Load specific columns only¶
df = pd.read_parquet(
"data/parquet/pollutants",
filters=[("pollutant_group", "=", "PM2.5"), ("county_name", "=", "Bexar")],
columns=["date_local", "time_local", "sample_measurement", "site_name", "aqsid"],
)
Scan with PyArrow for larger-than-memory queries¶
import pyarrow.dataset as ds
dataset = ds.dataset("data/parquet/pollutants", format="parquet", partitioning="hive")
# Count rows per year without loading the data
for frag in dataset.get_fragments():
meta = frag.metadata
print(frag.path, meta.num_rows)
Filter by a list of sites¶
bexar_o3_sites = ["480290052", "480290055", "480291091", "480291610"]
df = pd.read_parquet(
"data/parquet/pollutants",
filters=[
("pollutant_group", "=", "Ozone"),
("aqsid", "in", bexar_o3_sites),
],
)
Daily aggregates¶
daily = pd.read_csv("data/csv/daily_pollutant_means.csv")
# Or, faster:
daily = pd.read_parquet("data/parquet/daily/pollutant_daily.parquet")
# Use only days that meet the 75% completeness threshold
valid = daily[daily.valid_day]
# Annual mean PM2.5 per county
pm25 = valid[valid.pollutant_group == "PM2.5"].copy()
pm25["year"] = pd.to_datetime(pm25.date_local).dt.year
annual = (pm25.groupby(["year", "county_name"])["mean"]
.mean()
.reset_index()
.rename(columns={"mean": "annual_mean_ugm3"}))
NAAQS design values¶
dv = pd.read_csv("data/csv/naaqs_design_values.csv")
# What sites exceeded the 8-hr ozone standard in 2023?
exceedances_2023 = dv.query(
"metric == 'ozone_8hr_4th_max' and year == 2023 and exceeds"
)
print(exceedances_2023[["county_name", "site_name", "value", "naaqs_level"]])
Combined AQ + weather¶
combined = pd.read_parquet("data/parquet/combined/aq_weather_daily.parquet")
# Correlation between daily temp_c and daily ozone mean at a single site
one_site = combined.query("aqsid == '480290052' and pollutant_group == 'Ozone'")
corr = one_site[["mean", "temp_c", "wind_speed", "humidity"]].corr()
print(corr)
Site registry¶
sites = pd.read_csv("data/csv/site_registry.csv")
# Only active sites
active = sites.query("data_status == 'active'")
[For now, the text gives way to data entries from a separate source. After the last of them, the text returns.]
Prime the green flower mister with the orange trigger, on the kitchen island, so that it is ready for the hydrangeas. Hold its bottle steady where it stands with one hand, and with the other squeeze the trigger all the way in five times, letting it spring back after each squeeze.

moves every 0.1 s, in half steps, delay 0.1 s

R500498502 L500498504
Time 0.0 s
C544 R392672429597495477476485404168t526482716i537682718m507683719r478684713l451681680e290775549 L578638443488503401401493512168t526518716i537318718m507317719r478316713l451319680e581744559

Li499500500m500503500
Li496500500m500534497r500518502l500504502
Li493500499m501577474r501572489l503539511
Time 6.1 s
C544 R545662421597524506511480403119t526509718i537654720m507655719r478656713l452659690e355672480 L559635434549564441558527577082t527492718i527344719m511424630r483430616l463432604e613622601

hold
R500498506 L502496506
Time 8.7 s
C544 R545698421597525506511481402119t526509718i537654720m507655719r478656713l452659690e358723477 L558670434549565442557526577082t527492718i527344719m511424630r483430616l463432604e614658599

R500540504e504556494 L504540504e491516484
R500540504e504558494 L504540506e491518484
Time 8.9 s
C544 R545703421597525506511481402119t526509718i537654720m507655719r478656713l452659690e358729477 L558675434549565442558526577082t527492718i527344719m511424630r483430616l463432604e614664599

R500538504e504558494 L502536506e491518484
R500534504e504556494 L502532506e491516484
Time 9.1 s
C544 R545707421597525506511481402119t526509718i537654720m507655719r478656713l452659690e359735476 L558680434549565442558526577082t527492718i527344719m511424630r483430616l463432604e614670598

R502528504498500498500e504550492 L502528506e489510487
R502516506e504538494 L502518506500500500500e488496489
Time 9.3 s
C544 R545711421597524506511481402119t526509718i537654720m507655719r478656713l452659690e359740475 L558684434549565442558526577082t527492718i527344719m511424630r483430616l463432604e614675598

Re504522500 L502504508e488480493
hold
# Count by county and network
print(active.groupby(["county_name", "network"]).size().unstack(fill_value=0))
Full worked example: Bexar County ozone NAAQS trend¶
import pandas as pd
import matplotlib.pyplot as plt
dv = pd.read_csv("data/csv/naaqs_design_values.csv")
bexar_o3 = dv.query(
"county_name == 'Bexar' and metric == 'ozone_8hr_4th_max'"
)
annual_max = bexar_o3.groupby("year")["value"].max().reset_index()
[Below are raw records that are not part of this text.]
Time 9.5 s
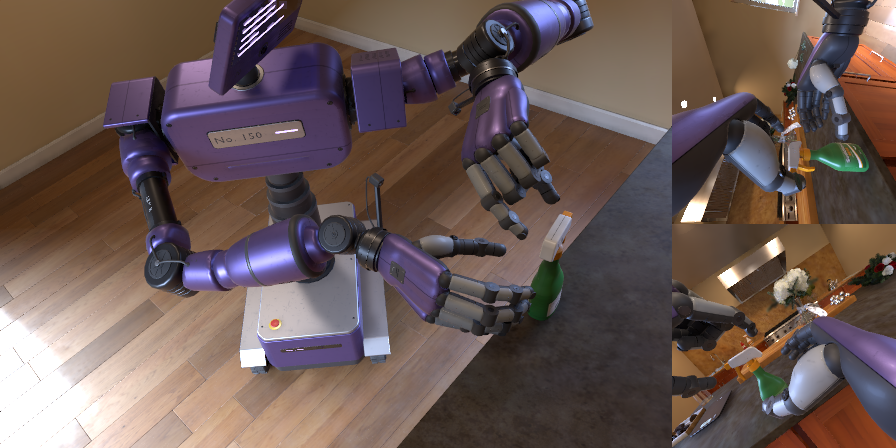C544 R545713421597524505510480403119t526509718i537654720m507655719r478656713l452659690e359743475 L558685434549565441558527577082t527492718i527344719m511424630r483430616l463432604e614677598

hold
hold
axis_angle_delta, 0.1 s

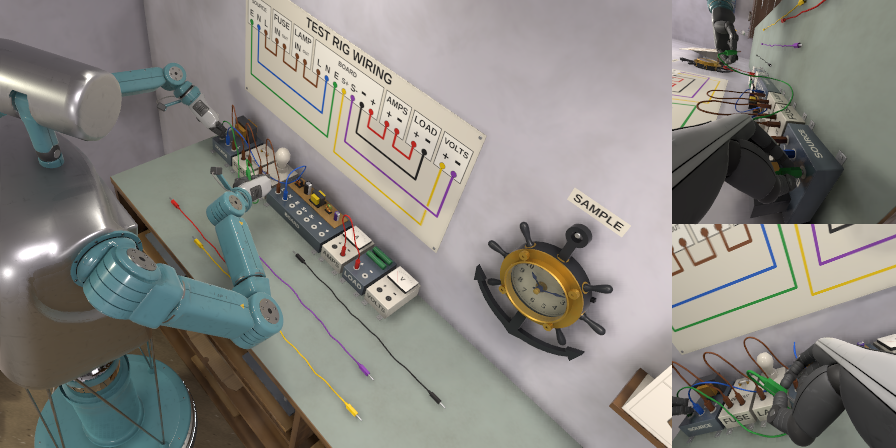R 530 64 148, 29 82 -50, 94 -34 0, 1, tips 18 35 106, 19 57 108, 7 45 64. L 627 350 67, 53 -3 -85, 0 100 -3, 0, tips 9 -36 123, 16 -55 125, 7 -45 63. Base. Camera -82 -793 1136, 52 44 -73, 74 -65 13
fig, ax = plt.subplots(figsize=(8, 5))
ax.plot(annual_max.year, annual_max.value, marker="o", linewidth=2)
ax.axhline(0.070, color="red", linestyle="--", label="NAAQS 0.070 ppm")
ax.set_xlabel("Year")
ax.set_ylabel("4th-highest daily max 8-hr O₃ (ppm)")
ax.set_title("Bexar County Ozone Design Values, 2015–2025")
ax.legend()
ax.grid(alpha=0.3)
plt.tight_layout()
plt.savefig("bexar_ozone_trend.png", dpi=150)
Postgres from Python (optional)¶
Requires sqlalchemy>=2.0 and psycopg[binary]>=3.1.
import os
import pandas as pd
from sqlalchemy import create_engine, text
url = os.environ["AQ_POSTGRES_URL"] # Read from env var, never hardcode
engine = create_engine(url, pool_pre_ping=True)
# Read into a DataFrame
with engine.connect() as conn:
df = pd.read_sql(
"SELECT * FROM aq.naaqs_design_values WHERE year = 2023 AND exceeds",
conn,
)
Or use the helper:
from pipeline.utils.db import get_engine
engine = get_engine() # reads AQ_POSTGRES_URL, returns None if unset
See 10_usage_sql.md for more query examples.
Common pitfalls¶
-
Don't load the whole pollutant parquet without a filter. It's ~5M rows. Always push predicates with
filters=[...]. -
date_localis a string, not a datetime. Usepd.to_datetime()before date arithmetic. -
sample_measurementunits depend onpollutant_group. See 03_data_schemas.md §Unit conventions. -
completeness_pctis a fraction, not a percentage.0.75, not75. -
Duplicate parameters per site. Some sites report the same pollutant via multiple
parameter_codevalues (e.g. NO₂ has 42602, NOx has 42603). If you want "NO₂ concentration" specifically, filter byparameter_code == 42602. -
2025 is incomplete. See 06_data_quality.md issue 13.